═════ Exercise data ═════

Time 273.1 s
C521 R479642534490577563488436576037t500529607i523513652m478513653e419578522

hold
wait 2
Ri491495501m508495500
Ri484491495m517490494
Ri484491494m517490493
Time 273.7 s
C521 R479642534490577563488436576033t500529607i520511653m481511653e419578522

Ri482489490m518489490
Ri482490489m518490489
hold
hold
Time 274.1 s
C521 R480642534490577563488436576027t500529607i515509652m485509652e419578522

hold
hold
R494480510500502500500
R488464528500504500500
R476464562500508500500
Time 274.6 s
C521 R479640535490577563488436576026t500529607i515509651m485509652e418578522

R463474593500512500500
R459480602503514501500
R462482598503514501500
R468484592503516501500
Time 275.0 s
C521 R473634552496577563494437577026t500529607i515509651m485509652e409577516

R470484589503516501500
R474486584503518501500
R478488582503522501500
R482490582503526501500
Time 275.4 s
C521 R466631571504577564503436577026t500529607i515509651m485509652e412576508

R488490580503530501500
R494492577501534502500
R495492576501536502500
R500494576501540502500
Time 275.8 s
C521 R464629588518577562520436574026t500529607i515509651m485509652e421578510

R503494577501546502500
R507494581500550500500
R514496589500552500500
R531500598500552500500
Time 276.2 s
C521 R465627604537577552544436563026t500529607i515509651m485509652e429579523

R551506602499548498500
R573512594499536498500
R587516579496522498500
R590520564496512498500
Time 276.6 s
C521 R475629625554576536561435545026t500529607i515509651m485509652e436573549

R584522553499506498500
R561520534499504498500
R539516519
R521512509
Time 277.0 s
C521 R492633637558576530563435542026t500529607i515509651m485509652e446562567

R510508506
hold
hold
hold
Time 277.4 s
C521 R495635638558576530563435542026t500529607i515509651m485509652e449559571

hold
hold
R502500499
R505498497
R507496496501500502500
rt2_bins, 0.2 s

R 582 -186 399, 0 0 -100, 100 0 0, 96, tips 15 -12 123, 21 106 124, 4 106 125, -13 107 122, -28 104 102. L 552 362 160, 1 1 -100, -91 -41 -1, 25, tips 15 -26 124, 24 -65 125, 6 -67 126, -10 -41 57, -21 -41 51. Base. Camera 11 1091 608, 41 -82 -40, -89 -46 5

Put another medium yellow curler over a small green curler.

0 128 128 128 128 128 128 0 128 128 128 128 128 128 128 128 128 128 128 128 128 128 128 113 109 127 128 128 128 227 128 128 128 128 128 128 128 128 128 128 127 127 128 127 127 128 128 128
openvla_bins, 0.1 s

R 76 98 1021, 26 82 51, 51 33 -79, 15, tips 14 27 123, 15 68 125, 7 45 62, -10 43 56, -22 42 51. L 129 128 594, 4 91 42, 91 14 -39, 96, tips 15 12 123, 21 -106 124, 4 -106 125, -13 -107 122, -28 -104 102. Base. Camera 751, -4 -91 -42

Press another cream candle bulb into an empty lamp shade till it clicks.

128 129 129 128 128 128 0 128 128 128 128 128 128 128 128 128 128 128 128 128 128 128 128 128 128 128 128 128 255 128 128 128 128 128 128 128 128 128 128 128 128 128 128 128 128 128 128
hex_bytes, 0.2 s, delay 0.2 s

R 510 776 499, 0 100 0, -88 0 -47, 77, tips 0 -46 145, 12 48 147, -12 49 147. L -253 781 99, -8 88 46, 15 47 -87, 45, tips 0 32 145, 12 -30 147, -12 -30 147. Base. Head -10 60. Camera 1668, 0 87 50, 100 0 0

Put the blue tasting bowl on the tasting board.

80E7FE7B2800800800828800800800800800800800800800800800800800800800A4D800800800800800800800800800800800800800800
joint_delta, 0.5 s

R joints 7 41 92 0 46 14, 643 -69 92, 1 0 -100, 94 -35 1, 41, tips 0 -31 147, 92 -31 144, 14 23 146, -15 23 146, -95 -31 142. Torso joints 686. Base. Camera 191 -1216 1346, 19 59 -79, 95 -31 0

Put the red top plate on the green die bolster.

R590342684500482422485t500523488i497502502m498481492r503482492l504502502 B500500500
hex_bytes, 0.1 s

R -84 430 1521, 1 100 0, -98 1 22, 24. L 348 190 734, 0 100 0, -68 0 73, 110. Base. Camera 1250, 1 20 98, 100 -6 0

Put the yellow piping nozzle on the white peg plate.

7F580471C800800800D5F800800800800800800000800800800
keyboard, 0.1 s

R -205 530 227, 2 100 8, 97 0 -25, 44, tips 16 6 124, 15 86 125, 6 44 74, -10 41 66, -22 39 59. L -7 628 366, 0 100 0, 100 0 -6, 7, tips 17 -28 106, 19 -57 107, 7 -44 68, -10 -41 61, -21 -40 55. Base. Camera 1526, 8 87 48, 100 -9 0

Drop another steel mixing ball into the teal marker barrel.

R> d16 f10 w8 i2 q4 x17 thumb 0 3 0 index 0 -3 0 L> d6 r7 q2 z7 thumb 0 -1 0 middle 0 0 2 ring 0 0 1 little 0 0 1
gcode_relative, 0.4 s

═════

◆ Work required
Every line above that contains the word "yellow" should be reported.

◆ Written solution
Put another medium yellow curler over a small green curler.
Put the yellow piping nozzle on the white peg plate.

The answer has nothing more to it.